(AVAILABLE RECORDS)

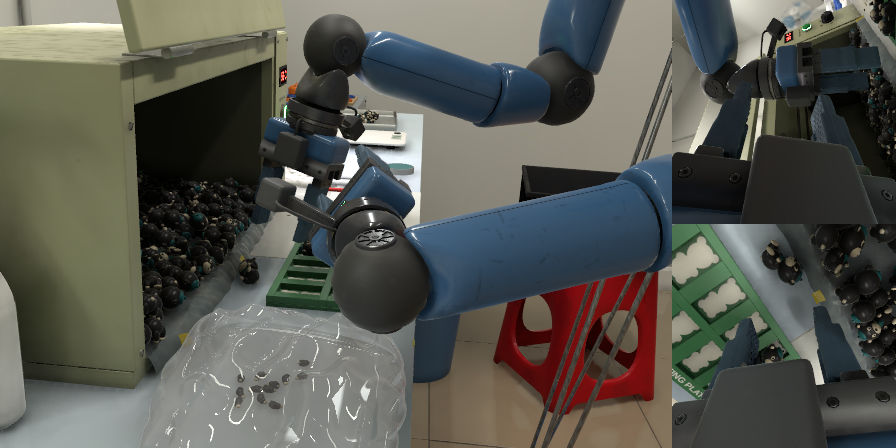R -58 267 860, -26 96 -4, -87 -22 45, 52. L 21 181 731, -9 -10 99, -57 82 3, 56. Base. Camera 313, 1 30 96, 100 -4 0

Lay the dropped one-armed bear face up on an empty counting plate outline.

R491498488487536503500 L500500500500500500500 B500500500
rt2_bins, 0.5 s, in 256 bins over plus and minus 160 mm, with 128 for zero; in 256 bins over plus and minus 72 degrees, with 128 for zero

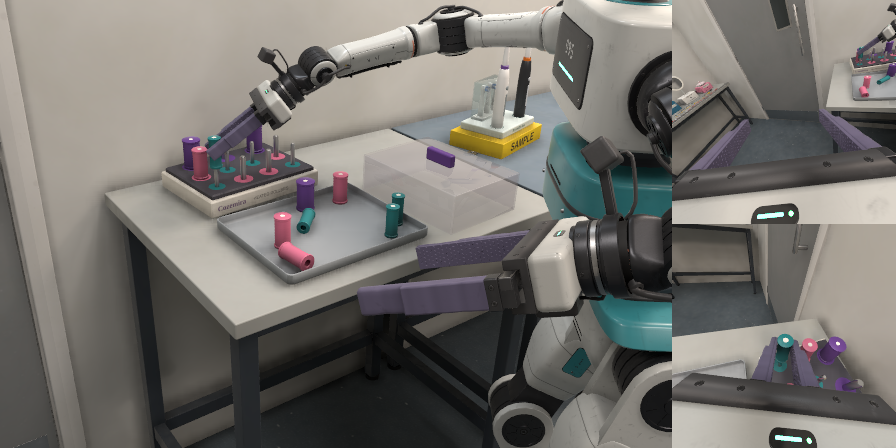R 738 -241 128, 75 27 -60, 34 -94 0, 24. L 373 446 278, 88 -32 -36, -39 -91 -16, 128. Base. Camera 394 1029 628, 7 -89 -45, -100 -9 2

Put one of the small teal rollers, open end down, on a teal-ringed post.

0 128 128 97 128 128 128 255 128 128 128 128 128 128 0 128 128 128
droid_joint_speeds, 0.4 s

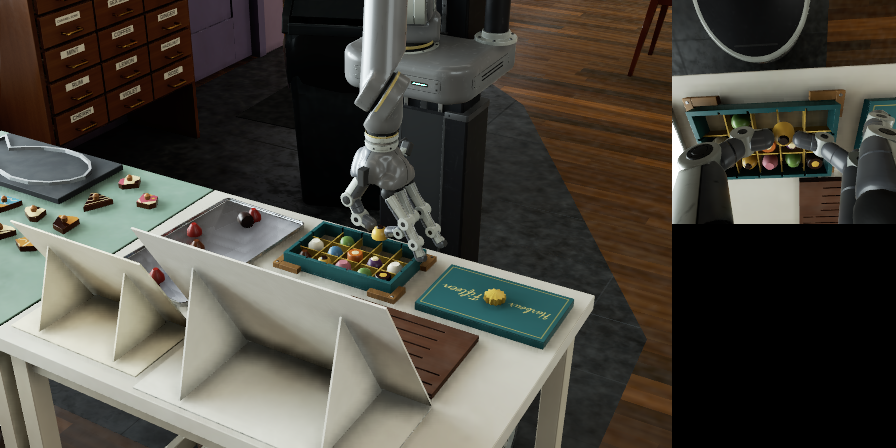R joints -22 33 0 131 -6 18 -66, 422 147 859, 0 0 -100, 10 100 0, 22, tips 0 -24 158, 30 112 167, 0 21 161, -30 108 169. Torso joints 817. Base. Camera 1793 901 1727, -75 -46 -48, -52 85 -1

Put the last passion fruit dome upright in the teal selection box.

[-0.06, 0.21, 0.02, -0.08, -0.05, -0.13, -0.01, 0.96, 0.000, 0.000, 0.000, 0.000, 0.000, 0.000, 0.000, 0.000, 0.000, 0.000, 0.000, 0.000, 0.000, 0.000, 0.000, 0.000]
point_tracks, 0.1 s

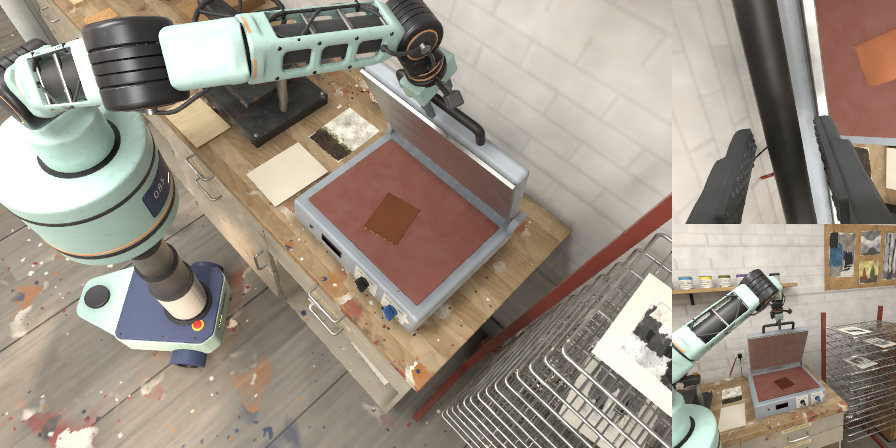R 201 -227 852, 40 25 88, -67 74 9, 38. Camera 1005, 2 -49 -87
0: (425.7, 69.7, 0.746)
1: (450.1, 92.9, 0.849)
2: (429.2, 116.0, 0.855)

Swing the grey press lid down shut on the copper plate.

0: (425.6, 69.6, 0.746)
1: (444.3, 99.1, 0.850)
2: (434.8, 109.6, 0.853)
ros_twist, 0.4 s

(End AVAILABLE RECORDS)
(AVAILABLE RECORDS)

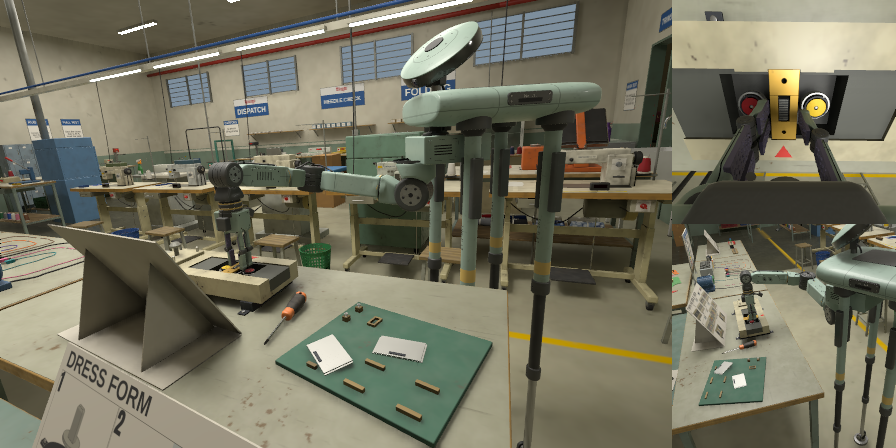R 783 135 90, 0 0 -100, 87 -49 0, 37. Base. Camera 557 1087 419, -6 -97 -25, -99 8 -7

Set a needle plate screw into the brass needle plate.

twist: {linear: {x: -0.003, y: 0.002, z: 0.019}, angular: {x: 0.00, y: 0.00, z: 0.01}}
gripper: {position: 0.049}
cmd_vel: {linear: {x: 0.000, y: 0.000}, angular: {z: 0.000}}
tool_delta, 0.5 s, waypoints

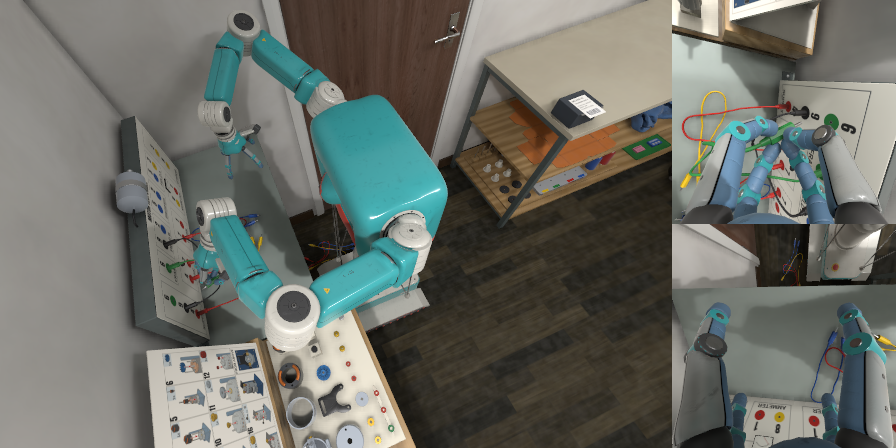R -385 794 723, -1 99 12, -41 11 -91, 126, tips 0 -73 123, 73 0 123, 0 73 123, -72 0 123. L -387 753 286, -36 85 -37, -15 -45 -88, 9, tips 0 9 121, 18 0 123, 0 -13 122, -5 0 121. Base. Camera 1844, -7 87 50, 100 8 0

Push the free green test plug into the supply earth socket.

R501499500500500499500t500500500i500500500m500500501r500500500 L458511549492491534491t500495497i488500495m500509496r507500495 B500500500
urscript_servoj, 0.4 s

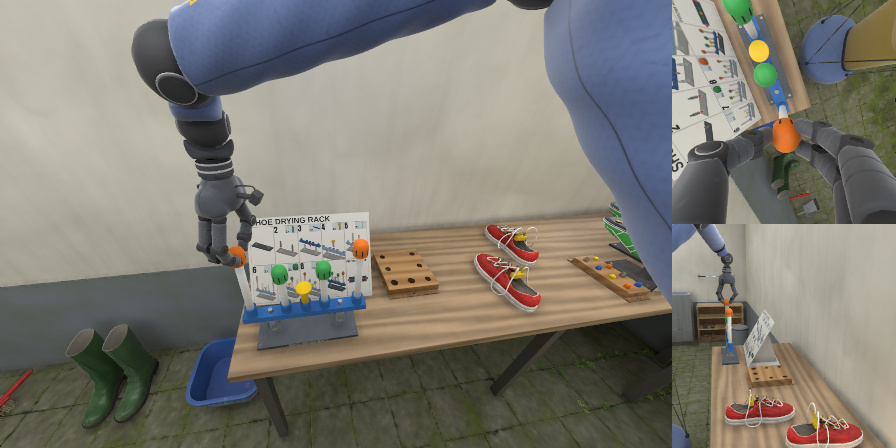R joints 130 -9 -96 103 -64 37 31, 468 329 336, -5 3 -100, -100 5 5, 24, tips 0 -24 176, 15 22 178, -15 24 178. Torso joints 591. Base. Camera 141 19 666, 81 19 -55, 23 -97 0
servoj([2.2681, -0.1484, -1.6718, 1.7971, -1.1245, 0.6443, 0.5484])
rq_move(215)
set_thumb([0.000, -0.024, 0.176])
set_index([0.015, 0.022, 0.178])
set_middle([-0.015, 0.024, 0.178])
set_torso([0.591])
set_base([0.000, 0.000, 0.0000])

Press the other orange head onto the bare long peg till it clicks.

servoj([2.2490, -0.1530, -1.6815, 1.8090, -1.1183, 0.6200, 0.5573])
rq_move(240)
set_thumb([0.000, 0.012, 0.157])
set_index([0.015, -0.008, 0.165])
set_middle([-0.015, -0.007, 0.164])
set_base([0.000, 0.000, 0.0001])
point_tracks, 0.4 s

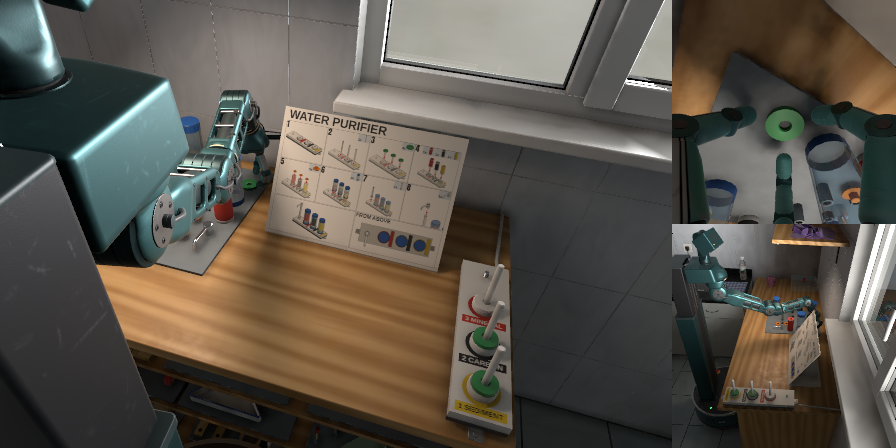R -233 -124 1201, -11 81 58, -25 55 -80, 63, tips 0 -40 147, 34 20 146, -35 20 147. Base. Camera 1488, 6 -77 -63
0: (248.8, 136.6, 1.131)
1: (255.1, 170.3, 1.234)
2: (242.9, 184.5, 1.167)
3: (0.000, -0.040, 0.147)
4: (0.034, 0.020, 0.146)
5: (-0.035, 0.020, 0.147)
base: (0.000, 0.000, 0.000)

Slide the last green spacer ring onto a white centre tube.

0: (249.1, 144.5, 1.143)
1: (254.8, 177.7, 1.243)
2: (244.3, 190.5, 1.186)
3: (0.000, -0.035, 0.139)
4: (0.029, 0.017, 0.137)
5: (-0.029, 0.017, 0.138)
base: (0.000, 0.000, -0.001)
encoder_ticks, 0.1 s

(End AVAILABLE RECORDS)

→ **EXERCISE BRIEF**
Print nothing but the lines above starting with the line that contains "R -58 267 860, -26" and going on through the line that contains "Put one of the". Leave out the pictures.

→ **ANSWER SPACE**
R -58 267 860, -26 96 -4, -87 -22 45, 52. L 21 181 731, -9 -10 99, -57 82 3, 56. Base. Camera 313, 1 30 96, 100 -4 0

Lay the dropped one-armed bear face up on an empty counting plate outline.

R491498488487536503500 L500500500500500500500 B500500500
rt2_bins, 0.5 s, in 256 bins over plus and minus 160 mm, with 128 for zero; in 256 bins over plus and minus 72 degrees, with 128 for zero

R 738 -241 128, 75 27 -60, 34 -94 0, 24. L 373 446 278, 88 -32 -36, -39 -91 -16, 128. Base. Camera 394 1029 628, 7 -89 -45, -100 -9 2

Put one of the small teal rollers, open end down, on a teal-ringed post.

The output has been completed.